So, in the hope of sparking such a discussion online, here is a list of ten film adaptations and a brief word on each from me. I’d be delighted to hear your thoughts on any of the films I have offered, whether you agree or disagree, and of course, please add your own titles to the list in the comments box at the end of this post.

1. Holes (Louis Sachar)—I quite liked the film, but as this book is as close to perfect as I think it's possible to get, it had a lot to live up to.
2. The Perks of Being a Wallflower (Stephen Chbosky)—Watching the film made me want to read the book, which can't be a bad thing. This was a very popular novel amongst some of our guest bloggers here on the Edge, so I'd be interested to know what people thought of the film, if they read the book first. It is worth noting that the author himself wrote the screenplay and directed the movie.
3. It's Kind of a Funny Story (Ned Vizzini)—I really like this film, and again bought the book as a result, but so far have struggled to get beyond the first few pages.

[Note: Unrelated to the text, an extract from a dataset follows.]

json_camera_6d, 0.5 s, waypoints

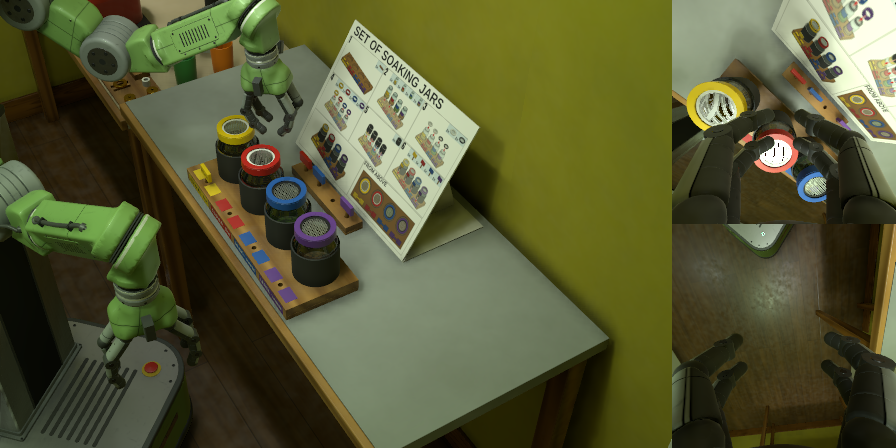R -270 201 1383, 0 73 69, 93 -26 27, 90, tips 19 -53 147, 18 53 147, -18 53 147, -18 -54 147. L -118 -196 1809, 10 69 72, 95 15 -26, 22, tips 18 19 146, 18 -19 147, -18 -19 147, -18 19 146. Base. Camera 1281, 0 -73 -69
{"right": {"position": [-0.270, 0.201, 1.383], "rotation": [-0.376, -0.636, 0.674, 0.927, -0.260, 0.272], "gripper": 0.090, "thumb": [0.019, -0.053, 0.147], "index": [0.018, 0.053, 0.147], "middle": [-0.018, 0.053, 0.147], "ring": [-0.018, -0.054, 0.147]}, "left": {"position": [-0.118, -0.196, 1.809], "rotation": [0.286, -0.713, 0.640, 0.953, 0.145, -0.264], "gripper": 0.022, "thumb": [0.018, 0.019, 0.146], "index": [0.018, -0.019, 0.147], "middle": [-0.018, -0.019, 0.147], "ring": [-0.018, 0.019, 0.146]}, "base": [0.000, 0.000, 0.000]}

For some reason I didn't connect with the voice on the page as well as I did with the character in the movie.
4. Billy Elliot (Lee Hall/Melvin Burgess)—This started life as a very good film and has gone on to be a very successful stage show, but I think the novel version by Melvin Burgess does a superb job of translating the story onto the page. As far as I remember, the book matches the film scene for scene, keeping the same grit and urgency, and Burgess' use of multiple first person narrators is really effective in keeping the emotional storyline centre stage.)
5. The Princess Bride (William Goldman)—This is one of my favourite films—a work of genius. However, I know I'm not alone in finding the book something of a disappointment by comparison. One of those times when the film is better than the book that inspired it.
6. Hugo (Brian Selznick)—This one is interesting because the original book (The Invention of Hugo Cabret) is highly illustrated. There are no words for the first forty pages, which makes the opening very reminiscent of a movie storyboard, a technique that is used throughout.
7. Harry Potter (JK Rowling)—You can't argue with the phenomenal success of these books, but I have to admit I prefer the films, especially the early ones. The world and characters that Rowling creates were begging for the big screen treatment. Watching one of the early Harry Potters has become a pre-Christmas ritual in our house.
8. Scott Pilgrim vs The World (Bryan Lee O'Malley)—I had to include this simply because it's one of my favourite films, inspired by one of my favourite series of comic books. I struggle to find fault with either, but maybe there are those of you out there who would disagree.
9. The Hunger Games (Suzanne Collins)—I thought the first two books especially, were superb. I was worried the films wouldn't be able to do the books justice. My jury is still out on that one, but what do you think?
10. Stand by Me (Stephen King)—Deciding which Stephen King story to include was tricky, as so many of his books have found their way onto the screen with varying degrees of success. I think this one worked well, and is a good adaptation of a fine novella called The Body. Which Stephen King would you have picked?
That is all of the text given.